As was mentioned on the other thread, I think at least the folded constant should do the more obvious thing:

.1 * 3 : BigDecimal

where the expected type has to guide something somehow. Probably just every term is BigDecimal.

In the meantime, I think a lint rule is called for. Abide, abide. I mean Scalafix.

If anyone watched Agents of shield, I’d like the t-shirt that says, “I can Scalafix this!”

There’s a limit to how much we can protect people. But the bottom line is that Double represents decimal fractions imprecisely, and NumericRange has an API that presupposes accurate treatment of endpoints. There’s an inherent conflict there. We shouldn’t present an API and then blame the user for assuming that it works reliably because of course Double is imprecise.

So either we need an alternate API, e.g. 0.1 to 0.7 size 7 and 0.1 to 0.7 every 0.1 where you promise you will hit the endpoints regardless (and the step size for every is not strictly adhered to); or we need to bail on Double entirely and/or leave the deprecations forever that tell people that what they’re trying to do can’t be made reliable because of the mismatch between endpoint assumptions requiring something that Double can’t deliver.

I would add that arithmetic mixing floating points (e.g. Double) with fixed points aka decimals (e.g. BigDecimal) strongly smells like a broken design.

Decimals are only precise if your numbers don’t have more digits than your BigDecimal is configured to handle. For example, BigDecimal is imprecise for one third (0.3333…) and, with default precision, for (1e50 + 1).

Decimals are much more expensive than Doubles. Doubles are 8 bytes big and operations are hardware-supported simple atomic transactions, i.e. very fast. Decimals are user-level objects some dozens of bytes large, and every operation is complex and user-defined, i.e. very slow.

Doubles work excellent for most science, engineering and applied math use cases when used properly. If you ever find that Doubles are not precise enough, then almost always one of the following three is true:

(1) You have a pure math problem requiring many digits, like calculating the first million digits of pi, or finding the next biggest known prime number. In that case, neither Double nor BigDecimal will save you, and you will need your own custom types. (Ok, maybe BigDecimal may somehow work, but only if used very cleverly)

(2) You have some financial or legal use case that calls for decimals. For example, calculating an account balance, or appointing seats in parliament according to election results. In this case, BigDecimal will work, but only after you have made sure the rounding (MathContext) is exactly according to the rules.

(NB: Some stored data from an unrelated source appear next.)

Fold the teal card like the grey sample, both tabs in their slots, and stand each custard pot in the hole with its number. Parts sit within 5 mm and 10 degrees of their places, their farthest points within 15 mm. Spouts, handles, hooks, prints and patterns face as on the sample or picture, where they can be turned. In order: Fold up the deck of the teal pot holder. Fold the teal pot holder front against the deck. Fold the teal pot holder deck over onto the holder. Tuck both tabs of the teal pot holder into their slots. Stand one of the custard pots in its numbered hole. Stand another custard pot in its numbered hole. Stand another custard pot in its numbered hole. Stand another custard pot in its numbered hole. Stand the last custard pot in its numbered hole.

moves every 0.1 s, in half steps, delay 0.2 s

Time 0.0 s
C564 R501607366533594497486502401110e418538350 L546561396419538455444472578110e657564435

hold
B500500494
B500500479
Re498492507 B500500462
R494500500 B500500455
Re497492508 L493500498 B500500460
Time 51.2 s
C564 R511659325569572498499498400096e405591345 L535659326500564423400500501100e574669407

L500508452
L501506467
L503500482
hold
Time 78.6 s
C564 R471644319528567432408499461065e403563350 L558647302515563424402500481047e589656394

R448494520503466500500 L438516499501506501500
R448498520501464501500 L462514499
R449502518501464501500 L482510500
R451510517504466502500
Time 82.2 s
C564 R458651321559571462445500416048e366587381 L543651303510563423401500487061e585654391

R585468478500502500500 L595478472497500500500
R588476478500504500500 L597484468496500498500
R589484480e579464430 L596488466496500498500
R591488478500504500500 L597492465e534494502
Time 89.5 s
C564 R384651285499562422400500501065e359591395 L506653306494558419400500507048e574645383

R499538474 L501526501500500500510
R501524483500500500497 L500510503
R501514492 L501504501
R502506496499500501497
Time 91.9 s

(3) You are using the wrong algorithm. Ask yourself whether the end result will critically change if some numbers are slightly altered. If yes, your algorithm will not work. In particular, testing for equality is almost always an error. Testing for ordering is only fine if you can tolerate an unexpected ordering of numbers that end up close to each other.

For example, to get a Range of Doubles, a valid algorithm would be to first calculate the first and last number and number of intervals and then calculate all numbers from Int indices. On the other hand, repeatedly adding and comparing to some boundary is probably not useful.

Best, Oliver

For starters what on earth is the problem with “until” which has also been deprecated?

Double is an imprecise class. The use of precision-less equality for Doubles should certainly be removed from the language. But the use of the comparison operators is precisely what the floating point classes were designed for. As range built on top of comparison, it is perfectly legitimate use of Double.

Have I ever been caught out by Double’s imprecision? Yes of course, but this part of the problem domain. It is not accidental complexity. Big Decimal should not be the default.

to includes the right endpoint. until does not. When you can’t tell where the endpoint is because Double is imprecise, this results in a pretty non-intuitive API.

The default isn’t supposed to be BigDecimal. The default should be that we don’t provide a confusing API. You can then get the desired functionality some other way that is predictable (like mapping Int ranges, if you want to be fast, or BigDecimal if you want to avoid having to do the math yourself).